La frustración de ver unas teclas sonar y querer tocarlas, soñar con
tocarlas, pero ver las manos incapacitadas para ese don, para esa magia sonora
que embriaga el oído a través de pequeñas pulsaciones sobre piezas blancas y
negras, como un ajedrez que ha caído vertical y se ha convertido en
instrumento, más allá de su lógica y función.
El cansancio y la mirada fatigada de escuchar la melodía ansiada,
tocada por otras manos, acariciada por otros dedos, sentida por unas yemas
ajenas al propio cuerpo, se incrementan. Y el oído intenta reconfortar, evitar
estas sensaciones al suspirar en su cabeza, como si realmente pudiera lograrlo.
Pero ya se sabe de antemano que su intento es en vano.
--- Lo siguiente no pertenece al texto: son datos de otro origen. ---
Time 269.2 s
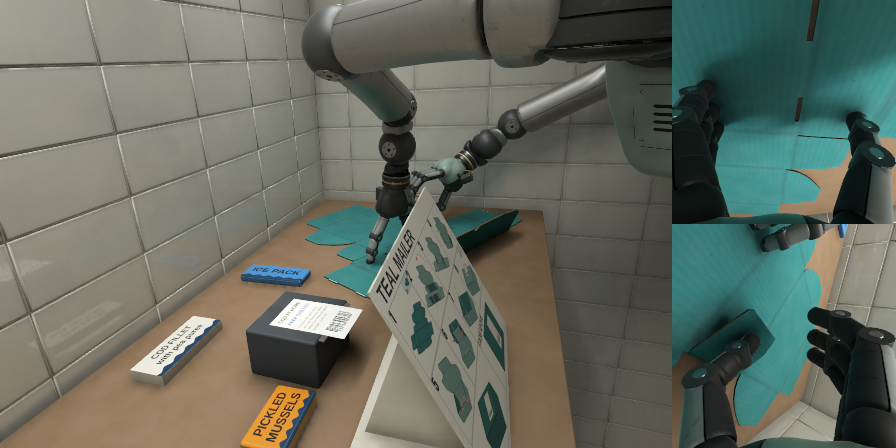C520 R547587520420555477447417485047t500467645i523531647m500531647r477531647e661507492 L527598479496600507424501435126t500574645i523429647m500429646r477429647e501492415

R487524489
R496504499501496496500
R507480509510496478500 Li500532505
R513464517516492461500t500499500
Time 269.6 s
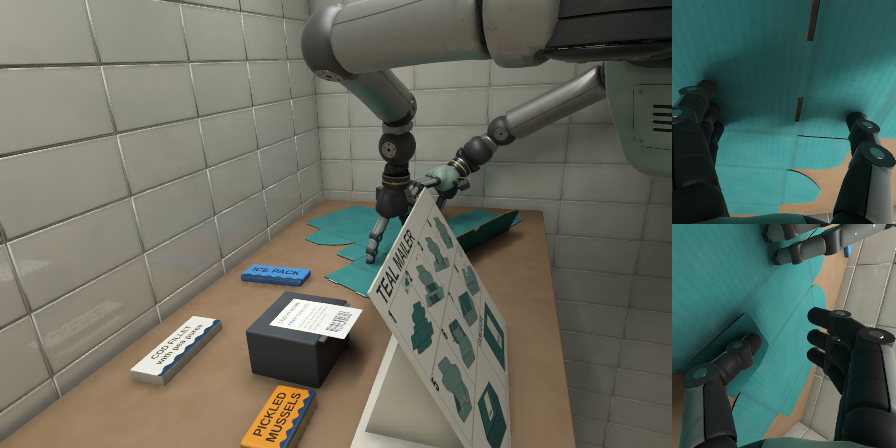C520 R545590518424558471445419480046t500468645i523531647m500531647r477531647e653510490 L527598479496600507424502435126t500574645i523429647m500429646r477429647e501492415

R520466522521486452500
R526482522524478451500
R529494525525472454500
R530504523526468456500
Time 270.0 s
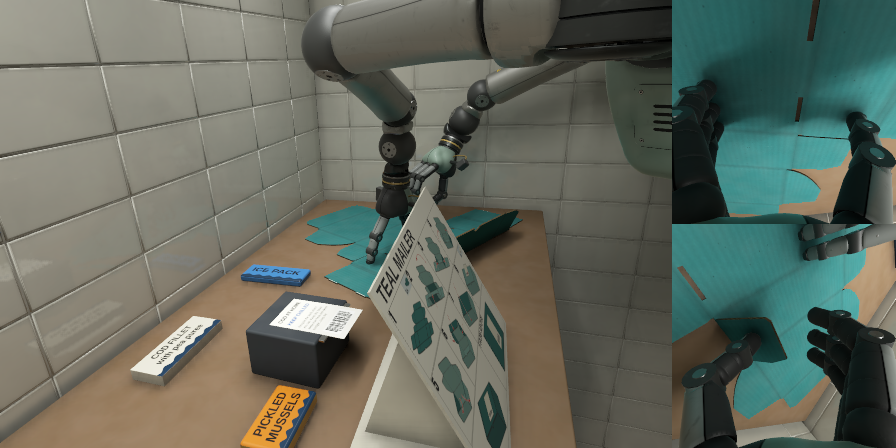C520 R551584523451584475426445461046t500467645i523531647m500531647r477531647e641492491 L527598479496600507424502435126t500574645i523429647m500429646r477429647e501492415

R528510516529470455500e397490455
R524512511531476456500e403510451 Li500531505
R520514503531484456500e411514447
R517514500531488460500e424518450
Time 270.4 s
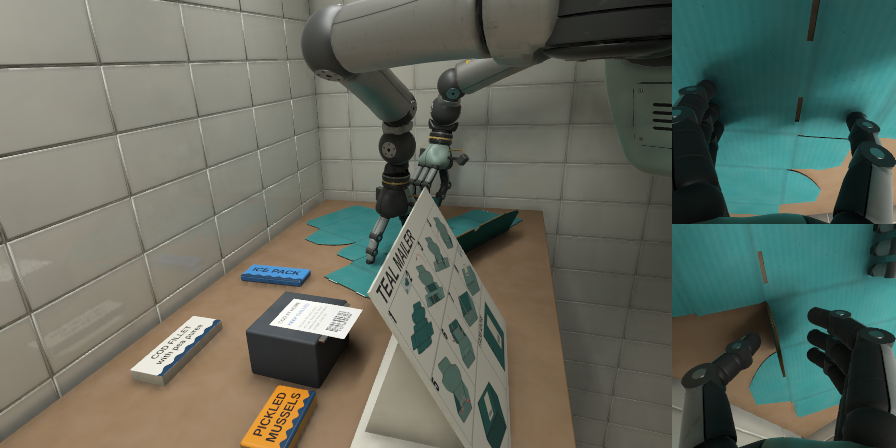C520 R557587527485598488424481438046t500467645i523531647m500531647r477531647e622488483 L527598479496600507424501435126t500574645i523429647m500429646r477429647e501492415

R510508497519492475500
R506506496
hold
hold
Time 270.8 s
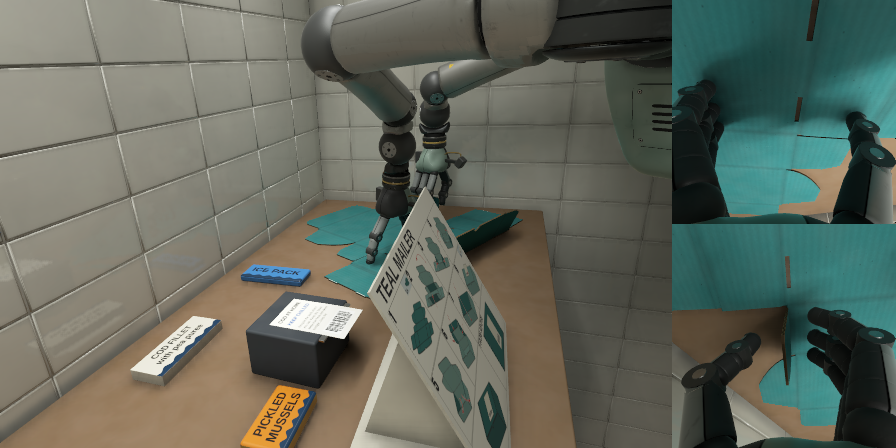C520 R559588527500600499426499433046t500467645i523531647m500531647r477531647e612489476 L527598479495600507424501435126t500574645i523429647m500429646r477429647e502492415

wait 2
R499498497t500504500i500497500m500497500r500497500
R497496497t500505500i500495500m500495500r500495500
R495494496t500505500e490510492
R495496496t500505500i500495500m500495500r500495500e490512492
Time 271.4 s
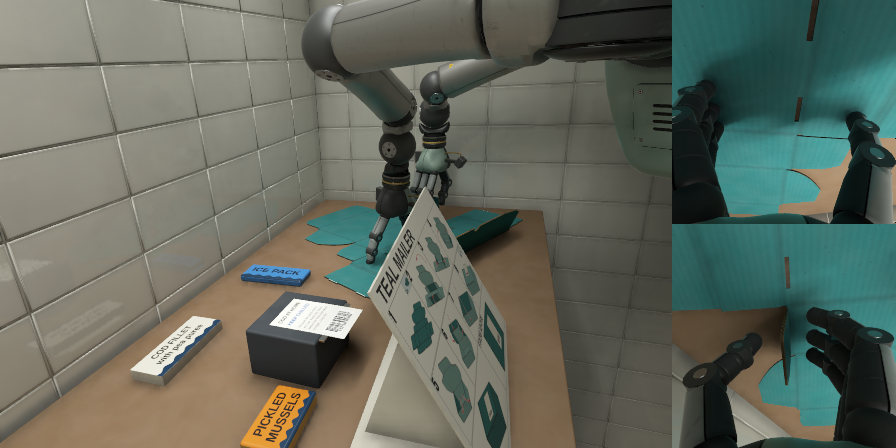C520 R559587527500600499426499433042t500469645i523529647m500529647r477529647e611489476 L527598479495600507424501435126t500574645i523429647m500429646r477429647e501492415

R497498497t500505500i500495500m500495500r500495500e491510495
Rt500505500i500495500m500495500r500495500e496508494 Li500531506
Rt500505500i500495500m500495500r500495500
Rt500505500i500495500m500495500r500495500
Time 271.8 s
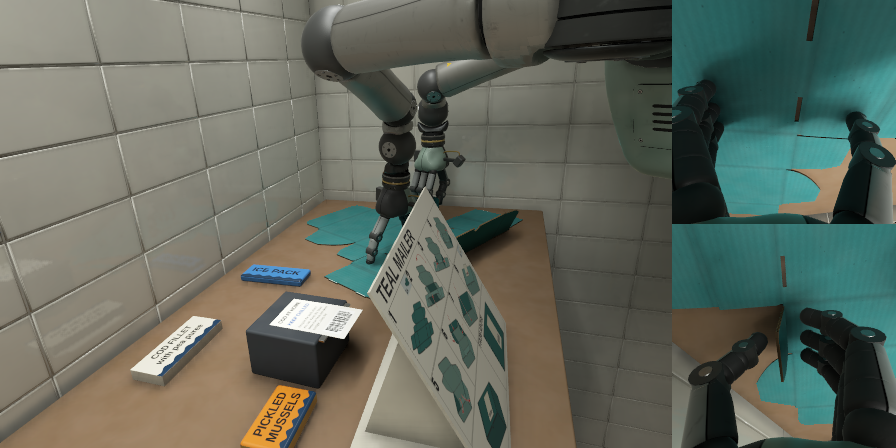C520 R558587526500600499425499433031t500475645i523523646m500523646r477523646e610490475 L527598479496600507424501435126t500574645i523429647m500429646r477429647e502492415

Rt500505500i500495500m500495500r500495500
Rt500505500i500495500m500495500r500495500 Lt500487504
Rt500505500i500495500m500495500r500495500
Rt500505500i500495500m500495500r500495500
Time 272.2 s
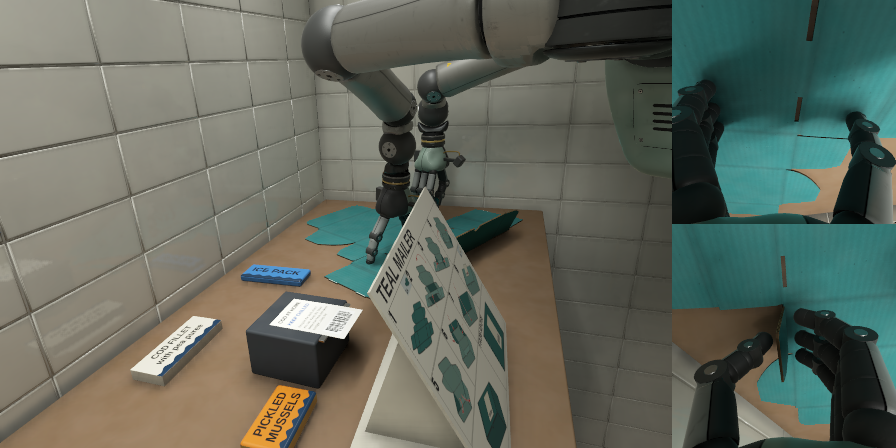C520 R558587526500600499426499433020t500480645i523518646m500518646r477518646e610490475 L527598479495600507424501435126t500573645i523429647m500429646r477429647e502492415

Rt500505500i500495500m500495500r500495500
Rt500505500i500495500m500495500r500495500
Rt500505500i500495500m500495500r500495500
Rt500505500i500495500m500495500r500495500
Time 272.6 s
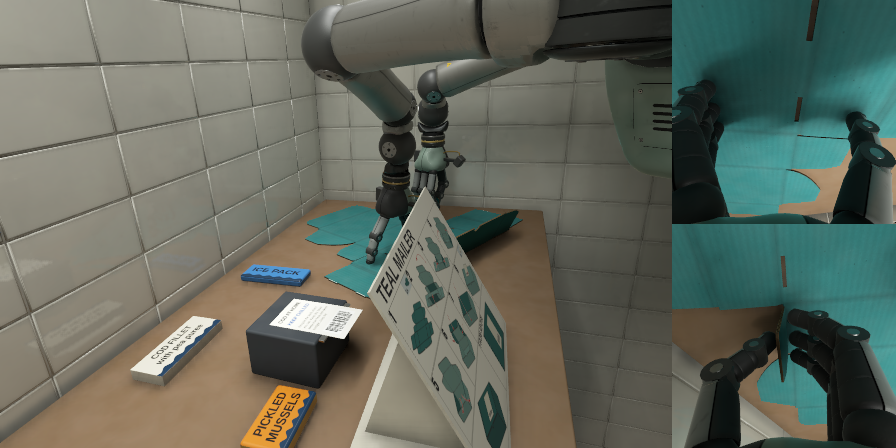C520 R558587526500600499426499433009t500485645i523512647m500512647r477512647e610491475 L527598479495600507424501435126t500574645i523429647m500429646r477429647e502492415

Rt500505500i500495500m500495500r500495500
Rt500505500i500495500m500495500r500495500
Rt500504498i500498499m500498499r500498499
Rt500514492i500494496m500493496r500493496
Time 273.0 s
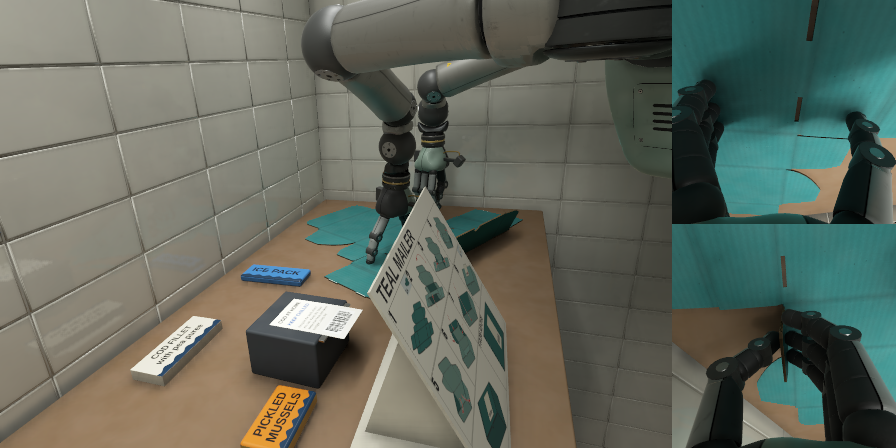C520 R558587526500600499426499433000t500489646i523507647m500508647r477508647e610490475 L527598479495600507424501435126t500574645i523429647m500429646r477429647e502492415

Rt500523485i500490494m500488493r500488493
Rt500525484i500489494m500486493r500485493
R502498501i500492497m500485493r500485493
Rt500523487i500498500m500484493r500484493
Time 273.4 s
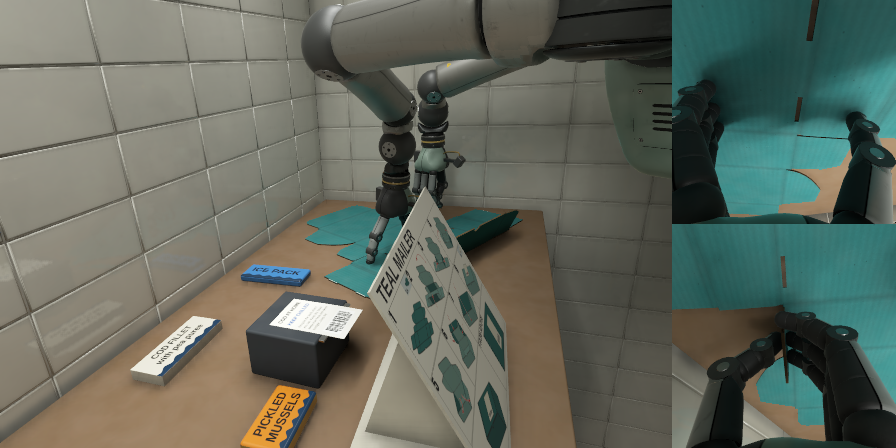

Los párpados se cierran, agotados, y la espalda se echa para atrás,
cayendo hasta sentir alguna superficie blanda, mientras las notas siguen
sonando. Y siguen sonando. Remarcando a cada paso, a cada dedo, a cada
pulsación, que aquel deseo no podrá ser satisfecho, que aquel deseo se unirá al
gran lote de deshechos, a ese peso que no se reduce por muchos suspiros que
produzca. Y el sueño al final hace mella y la sonrisa se torna más amarga ante
su presencia, mas no se opone a su propósito y, con los ojos húmedos bajo los
párpados, deja que, para variar, venga la insonora oscuridad.